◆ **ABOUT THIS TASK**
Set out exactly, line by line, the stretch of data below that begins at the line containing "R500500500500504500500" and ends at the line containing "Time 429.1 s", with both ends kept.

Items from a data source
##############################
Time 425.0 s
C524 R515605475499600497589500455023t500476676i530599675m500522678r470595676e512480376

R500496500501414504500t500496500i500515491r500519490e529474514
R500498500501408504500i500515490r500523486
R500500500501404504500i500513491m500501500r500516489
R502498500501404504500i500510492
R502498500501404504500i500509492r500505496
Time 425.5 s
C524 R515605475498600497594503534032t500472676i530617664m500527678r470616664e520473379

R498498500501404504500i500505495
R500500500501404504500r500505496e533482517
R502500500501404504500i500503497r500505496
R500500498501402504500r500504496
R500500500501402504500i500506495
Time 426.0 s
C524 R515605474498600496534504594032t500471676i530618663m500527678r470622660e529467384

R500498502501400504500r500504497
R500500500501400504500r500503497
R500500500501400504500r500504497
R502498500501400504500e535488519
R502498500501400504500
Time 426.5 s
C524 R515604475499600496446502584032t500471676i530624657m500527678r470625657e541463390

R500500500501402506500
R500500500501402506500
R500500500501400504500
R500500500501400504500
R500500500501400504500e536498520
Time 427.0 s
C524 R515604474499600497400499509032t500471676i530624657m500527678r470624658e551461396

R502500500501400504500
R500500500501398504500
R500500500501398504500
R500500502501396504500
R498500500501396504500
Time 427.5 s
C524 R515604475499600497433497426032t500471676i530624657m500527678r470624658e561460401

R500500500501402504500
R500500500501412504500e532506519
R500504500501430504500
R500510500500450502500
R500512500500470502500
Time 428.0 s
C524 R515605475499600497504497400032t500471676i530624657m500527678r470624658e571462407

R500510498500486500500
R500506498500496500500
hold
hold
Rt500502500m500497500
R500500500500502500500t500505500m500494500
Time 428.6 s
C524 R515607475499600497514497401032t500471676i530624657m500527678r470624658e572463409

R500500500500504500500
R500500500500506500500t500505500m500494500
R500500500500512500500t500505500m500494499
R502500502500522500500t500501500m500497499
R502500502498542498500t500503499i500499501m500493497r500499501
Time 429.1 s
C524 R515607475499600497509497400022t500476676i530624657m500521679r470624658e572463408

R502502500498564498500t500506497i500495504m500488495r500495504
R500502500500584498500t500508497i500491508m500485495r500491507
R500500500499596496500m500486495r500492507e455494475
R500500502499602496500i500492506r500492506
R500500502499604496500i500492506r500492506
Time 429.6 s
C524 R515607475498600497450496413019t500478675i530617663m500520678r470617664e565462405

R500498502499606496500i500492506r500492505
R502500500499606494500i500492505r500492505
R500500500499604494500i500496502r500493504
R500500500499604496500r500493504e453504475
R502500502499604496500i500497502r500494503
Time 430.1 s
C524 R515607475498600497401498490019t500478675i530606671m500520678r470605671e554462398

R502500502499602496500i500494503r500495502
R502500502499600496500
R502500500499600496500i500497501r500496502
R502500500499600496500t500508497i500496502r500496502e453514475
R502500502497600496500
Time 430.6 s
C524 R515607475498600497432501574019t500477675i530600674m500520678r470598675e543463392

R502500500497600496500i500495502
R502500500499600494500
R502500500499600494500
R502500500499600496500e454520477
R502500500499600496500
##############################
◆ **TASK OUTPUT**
R500500500500504500500
R500500500500506500500t500505500m500494500
R500500500500512500500t500505500m500494499
R502500502500522500500t500501500m500497499
R502500502498542498500t500503499i500499501m500493497r500499501
Time 429.1 s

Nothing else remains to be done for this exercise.